Many companies today are struggling with cloud costs eating up a significant portion of their gross margins. In this conference, we will discuss the tools, techniques and best practices for monitoring and controlling cloud costs.
- Best practices for monitoring and auditing cloud costs.
- Techniques and design choices for controlling cloud costs.
- Case studies and experience reports.
- CTOs and VP engineering of startups in the growth phase, who are expecting their cloud costs to go up in the near future; interested in case studies and tools.
- Engineering Manager of a large organization who is interested in controlling the costs for their division; interested in case studies and tools.
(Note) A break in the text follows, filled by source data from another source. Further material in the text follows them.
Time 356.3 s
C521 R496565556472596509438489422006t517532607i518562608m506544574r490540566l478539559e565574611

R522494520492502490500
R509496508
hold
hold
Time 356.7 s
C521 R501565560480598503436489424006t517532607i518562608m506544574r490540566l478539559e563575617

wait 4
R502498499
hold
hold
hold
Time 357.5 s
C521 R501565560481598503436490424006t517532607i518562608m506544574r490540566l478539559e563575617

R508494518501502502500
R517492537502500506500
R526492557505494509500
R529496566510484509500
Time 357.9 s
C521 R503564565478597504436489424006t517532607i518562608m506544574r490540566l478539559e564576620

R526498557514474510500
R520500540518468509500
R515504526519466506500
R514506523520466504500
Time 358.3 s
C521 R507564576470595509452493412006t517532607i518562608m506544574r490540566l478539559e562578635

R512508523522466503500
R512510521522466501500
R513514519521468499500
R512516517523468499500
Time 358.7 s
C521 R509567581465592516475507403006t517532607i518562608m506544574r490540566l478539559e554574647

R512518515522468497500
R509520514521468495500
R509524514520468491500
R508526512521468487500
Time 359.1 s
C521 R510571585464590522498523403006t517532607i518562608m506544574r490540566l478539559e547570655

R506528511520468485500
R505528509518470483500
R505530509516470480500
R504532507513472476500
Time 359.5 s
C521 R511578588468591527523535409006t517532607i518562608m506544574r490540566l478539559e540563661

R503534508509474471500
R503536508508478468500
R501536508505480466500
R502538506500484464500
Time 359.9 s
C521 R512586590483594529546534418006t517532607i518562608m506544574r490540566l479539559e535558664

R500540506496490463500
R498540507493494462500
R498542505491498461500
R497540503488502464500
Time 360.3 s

- Senior engineers who are interested to know about architectural choices and how they affect the cloud costs.
If you are interested in speaking at the conference, submit your talk idea here. The editors - Anand C and Raghdip Panesar - will review your talk description and give feedback.
Guidelines for speaking, speaker honorarium policy, and travel grant policy details are published here.
This conference is curated by Anand Chitipothu and Raghdip Singh Panesar.
Anand has been building software, managing servers and infrastructure for over two decades. He has curated the Scaling from First Principles series of discussions with Rootconf.
Raghdip is Staff Engineer - Network at Google. Prior to joining Google Raghdip spent nine years at Flipkart as network architect and senior staff engineer.
This is a community-funded conference. It will be held in-person. Attendance is open to Rootconf members only. Support the conference with a membership to join. If you have questions about participation, post a comment here.
Sponsorship slots are open for:
- Cloud providers who want to evangelise their efforts on optimizing the costs of cloud, and showcase customer success stories.
- Tool providers.
- Companies seeking tech branding for hiring.
Email sponsorship queries to email@example.com
Unleashing Cost Optimization : Freshworks' Journey from Startup to Scale
In this talk, we will delve into the fascinating realm of cost optimization and walk through the journey of Freshworks as it scales its operations. We will cover various strategies and techniques employed to optimize costs at each stage of growth, from the early startup phase to achieving scale and efficiency.
Growth Phase : Startup to Scale
As Freshworks started growing, we encountered the need for architectural transformations to accommodate increasing demands. We will discuss our tech stack evolution from a single product to a blue-green deployment approach, highlighting the architectural changes made at each stage and the driving factors behind them. These architectural changes brought about a substantial impact on our overall cost structure, necessitating the need for effective cost optimization strategies.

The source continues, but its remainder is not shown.